Four key lessons for building scale-up partnerships
Scaling up programs that have strong evidence of effectiveness is a vital but often complicated step along the evidence-to-policy journey. Ultimately, scaling is both a science and an art, and after a decade of successes and setbacks in partnerships for scale, J-PAL has learned a lot about collaborating with policymakers to translate research into large-scale action.
J-PAL has devoted considerable resources over the past two decades to the science part of the scaling equation—conducting replication studies, testing multiple versions of programs, and designing randomized evaluations to identify key mechanisms driving impact in order to understand when findings generalize (or don’t) from one context to another.

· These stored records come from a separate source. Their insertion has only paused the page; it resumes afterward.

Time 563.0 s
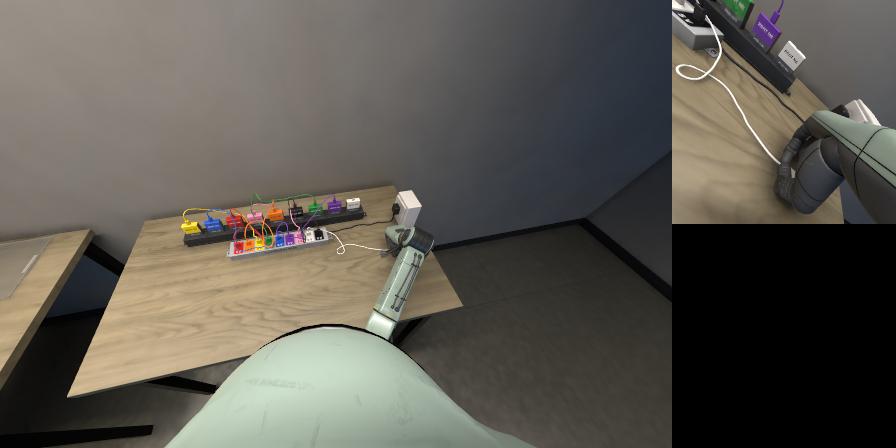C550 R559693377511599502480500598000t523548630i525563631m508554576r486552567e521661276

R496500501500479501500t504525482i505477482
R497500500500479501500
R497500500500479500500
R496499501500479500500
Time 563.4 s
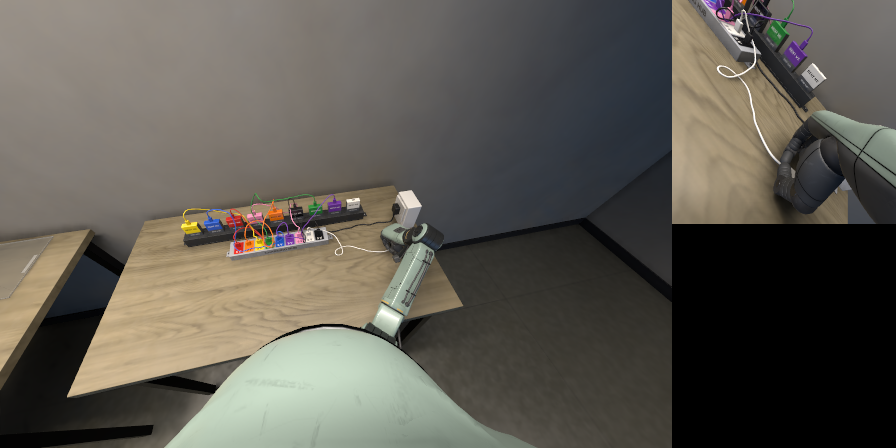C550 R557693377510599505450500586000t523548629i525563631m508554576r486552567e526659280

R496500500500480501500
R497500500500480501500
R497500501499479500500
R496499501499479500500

In a book chapter recently published in The Scale-Up Effect in Early Childhood and Public Policy: Why Interventions Lose Impact at Scale and What We Can Do About It (Routledge 2021), we dive into the ways in which scaling is also an art—one that takes a coalition of committed partners with diverse expertise and political savvy working together to make change happen. (The full volume, which explores both threats and enabling factors for scalability in the early childhood field, was edited by John A. List, Dana Suskind, and Lauren H. Supplee.)

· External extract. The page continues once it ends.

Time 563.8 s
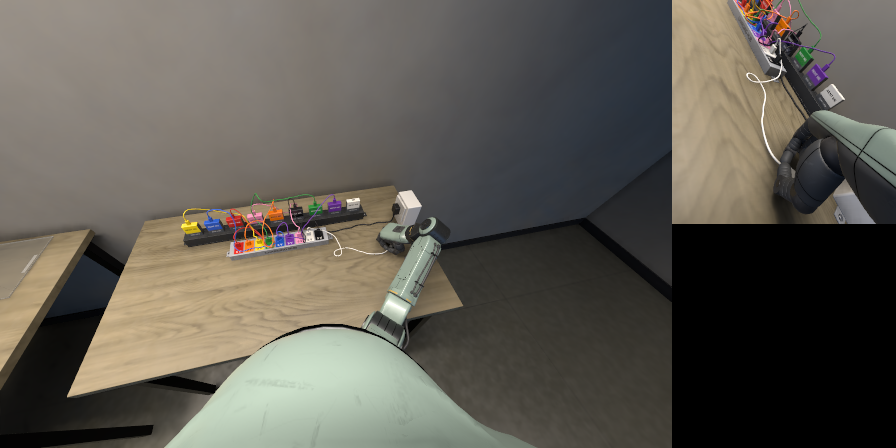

Our chapter, “Forging Collaborations for Scale: Catalyzing Partnerships Among Policy Makers, Practitioners, Researchers, Funders, and Evidence-to-Policy Organizations,” recognizes that despite growing interest in evidence-informed policy making, we still have a long way to go to fully understanding how to scale up effective programs. Successfully scaling up an evidence-informed program or intervention requires (at minimum):
- a deep understanding of both global evidence and the specific local context and systems,
- a policy window in which change is possible,
- political will to change the status quo,
- adequate funding resources, and
- capacity to monitor and implement the program well.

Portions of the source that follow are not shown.